Nonlinear regression
With this class of models, we have two main problems:
- they do not have an intercept term, at least, not in the usual sense. Consequently, the square of the multiple coefficient of correlation does not represent the proportion of variance accounted for by the model;
- the equality \(SS_{tot} = SS_{reg} + SS_{res}\) may not hold and thus the equations for \(CD_1\) and \(CD_2\) may produce different results.
In contrast to linear models with no intercept, for nonlinear models we do not have any general modified formula that consistently returns the proportion of variance accounted for by the model (i.e., the coefficient of determination). However, Schabenberger and Pierce (2002) suggested that we can still use \(CD_2\) as a swift measure of goodness of fit, but they also proposed that we use the term ‘Pseudo-\(R^2\)’ instead oft \(R^2\).
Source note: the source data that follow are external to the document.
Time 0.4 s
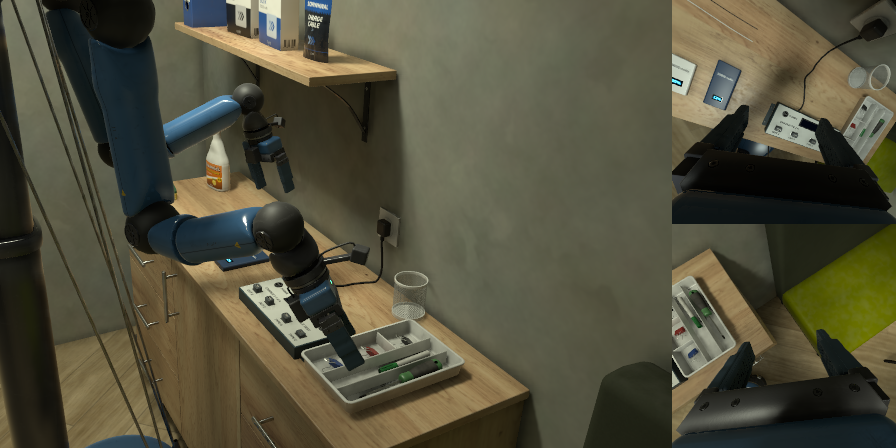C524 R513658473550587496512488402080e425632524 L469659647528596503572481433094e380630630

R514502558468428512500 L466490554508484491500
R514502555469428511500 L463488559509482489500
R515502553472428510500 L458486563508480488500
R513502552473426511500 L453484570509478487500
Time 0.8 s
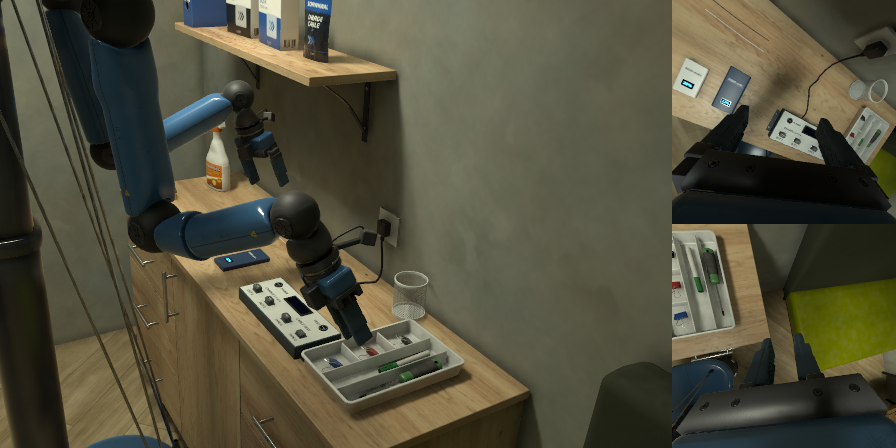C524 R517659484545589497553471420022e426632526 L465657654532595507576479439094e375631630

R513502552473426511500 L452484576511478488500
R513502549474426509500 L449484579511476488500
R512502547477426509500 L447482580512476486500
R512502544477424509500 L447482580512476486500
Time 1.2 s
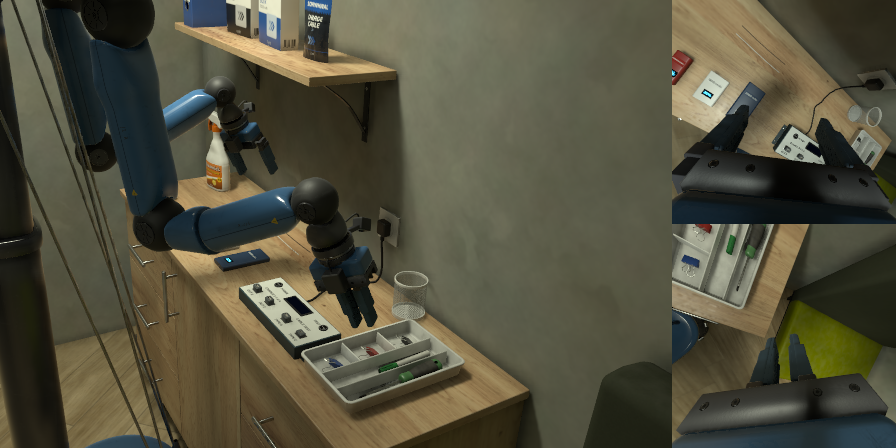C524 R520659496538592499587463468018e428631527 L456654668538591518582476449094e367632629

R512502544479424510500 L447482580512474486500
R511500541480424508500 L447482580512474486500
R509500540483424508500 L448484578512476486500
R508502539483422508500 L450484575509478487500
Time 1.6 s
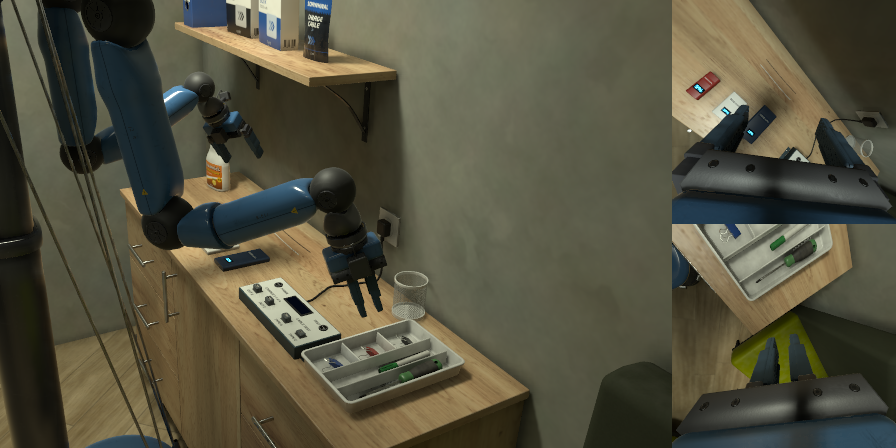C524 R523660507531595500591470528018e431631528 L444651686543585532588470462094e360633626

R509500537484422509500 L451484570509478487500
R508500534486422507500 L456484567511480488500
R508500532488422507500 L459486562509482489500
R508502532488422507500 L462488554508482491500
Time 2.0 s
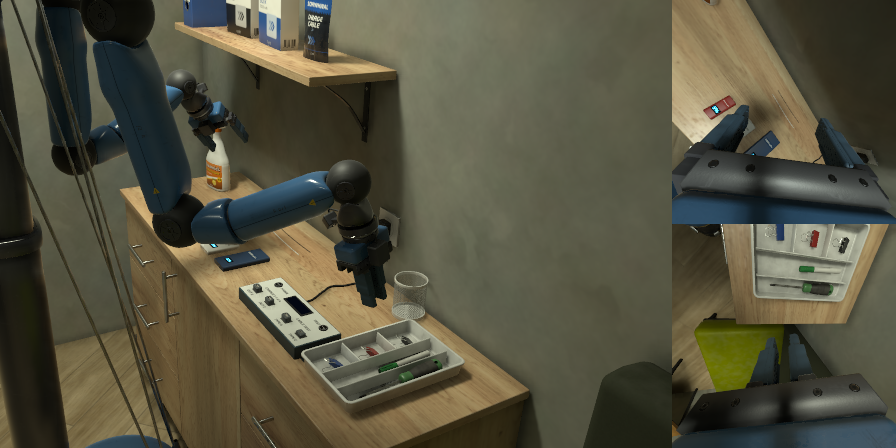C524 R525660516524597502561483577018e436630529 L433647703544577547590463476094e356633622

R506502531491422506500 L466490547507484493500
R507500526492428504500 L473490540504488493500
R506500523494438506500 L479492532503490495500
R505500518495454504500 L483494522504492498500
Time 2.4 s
Why ‘Pseudo’?. For two good reasons:
- the ’Pseudo-\(R^2\)’cannot exceed 1, but it may lower than 0;
- the ‘Pseudo-\(R^2\)’ cannot be interpreted as the proportion of variance explained by the model.
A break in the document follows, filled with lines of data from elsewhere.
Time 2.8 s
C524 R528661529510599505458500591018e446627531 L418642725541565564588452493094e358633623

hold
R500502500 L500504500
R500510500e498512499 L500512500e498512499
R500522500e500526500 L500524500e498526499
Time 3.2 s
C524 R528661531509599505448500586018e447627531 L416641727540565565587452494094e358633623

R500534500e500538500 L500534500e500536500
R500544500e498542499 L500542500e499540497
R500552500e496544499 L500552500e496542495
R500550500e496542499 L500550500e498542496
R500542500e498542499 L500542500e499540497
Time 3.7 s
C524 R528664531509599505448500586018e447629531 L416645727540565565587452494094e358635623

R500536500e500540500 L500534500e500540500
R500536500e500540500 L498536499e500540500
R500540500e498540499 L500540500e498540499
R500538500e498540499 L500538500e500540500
In R, the ‘Pseudo-R2’ can be calculated by using the R2.nls()
function in the ‘aomisc’ package, for nonlinear models fitted with both the nls()
and drm()
functions (this latter function is in the ‘drc’ package).
library(aomisc)
X <- c(0.1, 5, 7, 22, 28, 39, 46, 200)
Y <- c(1, 13.66, 14.11, 14.43, 14.78, 14.86, 14.78, 14.91)
# nls fit
library(aomisc)
model <- nls(Y ~ SSmicmen(X, Vm, K))
R2nls(model)$PseudoR2
## [1] 0.9930399
r
# It is not the R2, in strict sense
R.coef <- cor(Y, fitted(model))
R.coef^2
## [1] 0.9957255
r
# It cannot be calculated by the usual expression!
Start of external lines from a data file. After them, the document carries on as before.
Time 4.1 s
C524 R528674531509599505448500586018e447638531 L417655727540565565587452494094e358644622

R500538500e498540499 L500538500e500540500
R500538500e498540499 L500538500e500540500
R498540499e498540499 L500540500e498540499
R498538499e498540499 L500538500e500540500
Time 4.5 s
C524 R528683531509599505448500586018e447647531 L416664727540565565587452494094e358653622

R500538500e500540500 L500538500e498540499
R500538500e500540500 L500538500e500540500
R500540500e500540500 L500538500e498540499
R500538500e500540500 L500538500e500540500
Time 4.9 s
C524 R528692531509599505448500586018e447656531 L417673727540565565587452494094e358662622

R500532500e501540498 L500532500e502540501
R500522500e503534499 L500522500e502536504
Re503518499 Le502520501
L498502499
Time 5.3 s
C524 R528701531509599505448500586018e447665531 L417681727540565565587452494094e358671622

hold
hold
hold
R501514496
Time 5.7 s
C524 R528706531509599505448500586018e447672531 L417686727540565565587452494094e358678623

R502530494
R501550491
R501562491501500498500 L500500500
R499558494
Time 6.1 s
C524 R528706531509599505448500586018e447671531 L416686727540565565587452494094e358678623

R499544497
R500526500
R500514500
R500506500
SSreg <- sum(fitted(model) - mean(Y))
SStot <- sum( (Y - mean(Y))^2 )
SSreg/SStot
## [1] 0.003622005
r
# It can be calculated by using the alternative form
# that is no longer equivalent
SSres <- sum(residuals(model)^2)
1 - SSres/SStot
## [1] 0.9930399
We may now come to our final conclusion.
CONCLUSION 4. With nonlinear models, we should never use either \(r^2\) or \(R^2\) because they are both wrong. If we need a swift measure of goodness of fit, we can use the \(CD_2\) index above, but we should not name it as the \(R^2\), because, in general, it does not correspond to the coefficient of determination. We should better use the term Pseudo-R2.
Hope this was useful; for those who are interested in the use of the Pseud-\(R^2\) in nonlinear regression, I hav already published one post at this link: https://www.statforbiology.com/2021/stat_nls_r2/ .
Thanks for reading and happy coding!
Andrea Onofri
Department of Agricultural, Food and Environmental Sciences
University of Perugia (Italy)
andrea.onofri@unipg.it
References
- Schabenberger, O., Pierce, F.J., 2002. Contemporary statistical models for the plant and soil sciences. Taylor & Francis, CRC Press, Books.
- Sokal, R.R., Rohlf F.J., 1981. Biometry. Second Edition, W.H. Freeman and Company, USA.